The rain, which has already washed away roads and buildings, is rendering much of Pakistan’s farmland unviable, contributing to widespread food shortages that are impacting an already vulnerable population.

“If that rainfall was distributed over the season, maybe it wouldn’t be that bad. Our systems are just not designed to manage that,” climate scientist Deepti Singh told The New York Times, referring to the powerful cloudbursts which are responsible for the destruction of infrastructure vital to Pakistanis’ livelihoods.

Pakistan’s global and physical positioning makes it unlikely for its environmental woes to lessen anytime soon.

Scientists have ranked Pakistan as one of the countries most vulnerable to climate change, despite it being responsible for only a tiny fraction of global greenhouse gas emissions.

The “recent flood in Pakistan is actually an outcome of the climate catastrophe… that was looming very large,” Anjal Prakash, a research director at India’s Bharti Institute of Public Policy, stated. “The kind of incessant rainfall that has happened… has been unprecedented,”

Pakistan houses over 7,200 glaciers, the largest amount anywhere aside from the poles.

It’s normal for glaciers, or persistent bodies of compressed ice, to shrink in the summer and grow in the winter. Lately, however, scientists have reported that the average glacier mass is shrinking as global temperatures are rising.

Thus, many of Pakistan’s nearby glaciers are melting earlier and faster, sending water to nearby streams which are already at capacity because of torrential downpours.

“We have the largest number of glaciers outside the polar region, and this affects us,” Rehman told the Associated Press. “Instead of keeping their majesty and preserving them for posterity and nature, we are seeing them melt.”

A 2021 study reported that glaciers melting in the Himalayas, one of the country’s main mountain ranges, is happening at a rate at least ten times faster than the average rate in past centuries.

Glacial runoff from the mountains can affect rivers many miles downstream by causing them to swell. It proves to be especially disastrous when this sort of occurrence coincides with monsoons, which have been occurring more irregularly due to climate change.

Additionally, water from glaciers tends to form high-elevation lakes which are occluded by glacial ice. If there’s too much runoff, which isn’t an uncommon event in the mountains of Pakistan, the ice dams can break and cause a “glacial lake outburst.”

“With this increase of glacial meltwater for the next decades — because of climate change — we will have to deal with floods,”  University of Michigan Professor Ulrich Kamp said. Kamp has been researching glaciers for nearly 20 years.

Pakistan is not only grappling with the physical repercussions of the floods, but also the financial.

The country, unable to foot the $10 billion bill for damages caused by the deadly floods, is looking to the international community for help.

Some countries have already dispatched supplies and rescue teams.

The nation’s foreign minister voiced hopes that institutions such as the International Monetary Fund might provide Pakistan with financial assistance, taking into account the ongoing floods’ economic cost.

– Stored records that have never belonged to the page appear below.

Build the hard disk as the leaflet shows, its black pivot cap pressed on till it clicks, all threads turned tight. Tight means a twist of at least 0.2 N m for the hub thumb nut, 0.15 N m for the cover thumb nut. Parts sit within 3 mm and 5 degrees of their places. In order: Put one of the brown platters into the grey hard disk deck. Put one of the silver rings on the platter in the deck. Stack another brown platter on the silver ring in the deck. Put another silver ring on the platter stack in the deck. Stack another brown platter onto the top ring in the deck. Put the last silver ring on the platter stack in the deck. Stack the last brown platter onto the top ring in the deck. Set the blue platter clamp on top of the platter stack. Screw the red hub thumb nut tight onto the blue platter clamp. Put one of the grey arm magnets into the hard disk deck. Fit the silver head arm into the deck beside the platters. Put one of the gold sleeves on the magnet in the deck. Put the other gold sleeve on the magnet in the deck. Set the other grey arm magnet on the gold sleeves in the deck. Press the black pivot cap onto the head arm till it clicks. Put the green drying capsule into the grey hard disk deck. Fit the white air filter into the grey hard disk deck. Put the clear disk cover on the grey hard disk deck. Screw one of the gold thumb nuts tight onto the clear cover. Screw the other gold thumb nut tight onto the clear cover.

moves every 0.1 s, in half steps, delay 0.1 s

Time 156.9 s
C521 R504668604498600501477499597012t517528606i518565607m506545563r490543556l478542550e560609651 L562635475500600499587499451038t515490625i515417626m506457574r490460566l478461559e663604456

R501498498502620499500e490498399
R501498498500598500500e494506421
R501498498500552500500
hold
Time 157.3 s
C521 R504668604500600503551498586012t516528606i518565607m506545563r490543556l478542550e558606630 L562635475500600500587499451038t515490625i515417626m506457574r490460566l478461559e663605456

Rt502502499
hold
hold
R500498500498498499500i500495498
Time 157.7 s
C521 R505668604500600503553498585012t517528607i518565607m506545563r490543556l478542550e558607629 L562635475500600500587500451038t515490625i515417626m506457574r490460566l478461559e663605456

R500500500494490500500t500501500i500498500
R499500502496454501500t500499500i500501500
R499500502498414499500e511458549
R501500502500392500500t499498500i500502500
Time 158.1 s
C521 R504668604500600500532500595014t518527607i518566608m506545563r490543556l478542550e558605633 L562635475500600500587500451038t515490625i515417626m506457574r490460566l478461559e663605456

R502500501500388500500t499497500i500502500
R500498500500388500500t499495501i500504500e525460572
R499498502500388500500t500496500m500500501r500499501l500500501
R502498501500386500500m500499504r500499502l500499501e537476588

The Chinese government has announced plans to send over $300,000 and 25,000 tents in addition to the humanitarian aid it has already provided the ailing country.

Canada also intends to provide Pakistan with $5 million in funding to help deal with the flooding.

“Our carbon footprint is lowest in the world,” climate change minister Ahsan Iqbal said. “The international community has a responsibility to help us, upgrade our infrastructure, to make our infrastructure more climate resilient, so that we don’t have such losses every three, four, five years.”